Rescuing animals during disasters - United StatesIn a disaster, animals can’t ask for help
Washington, DC, September 2, 2021 - On Sunday, 29 August 2021, the 16th anniversary of Hurricane Katrina, Hurricane Ida made landfall in Port Fourchon, Louisiana, unleashing devastating high winds, life-threatening storm surges and widespread flooding. Within 24 hours of the Louisiana Department of Agriculture and Forestry (LDAF) request to the International Fund for Animal Welfare (IFAW), teams were en route to provide emergency support, including water rescue, temporary shelter and animal search and rescue (ASAR).
The state also requested support from Code 3 Associates (Code 3) and the American Society for the Prevention of Cruelty to Animals (ASPCA). All three organizations are working closely together on the ground to help the hardest hit areas.
“The devastation we are seeing is catastrophic as this was a dangerous and powerful storm with higher wind speeds than Hurricane Katrina. In advance of Ida’s landfall, we prepared our teams and equipment for a possible request for support. When LDAF’s request came in, we were able to deploy within 24 hours and get to work,” said Shannon Walajtys, Program Director for Disaster Response and Risk Reduction at IFAW.
Under the direction of state and local authorities, IFAW teams conducted water rescue operations, wrapping up the day with the dramatic rescue of a woman and her animals, including her 16-year old cocker spaniel. She refused to leave her animals behind and wanted to make sure they would be brought to safety as well.
“We want to keep families together, especially in the wake of devastation like we see here in Louisiana. Those in the hardest hit areas have lost everything and our goal is that families, including our furry family members, are kept together so the recovery process can begin and families can rebuild,” said Walajtys. “Hurricane Ida demonstrated the increased threats we are seeing in catastrophic disaster events around the world.
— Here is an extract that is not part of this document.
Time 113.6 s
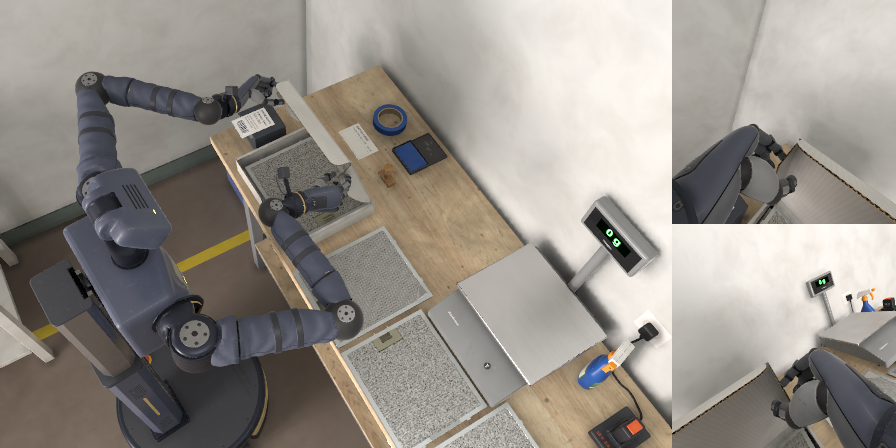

Our IFAW teams see the escalating intensity and destructiveness of natural disasters, whether a hurricane, an earthquake or a wildfire, natural events that are devastating to both people and animals.”
As recovery begins, IFAW continues to work under the direction of state and local authorities conducting field assessments for community needs, rescuing injured animals and providing emergency grants to support veterinary care, sheltering, pet food distribution and humanitarian aid.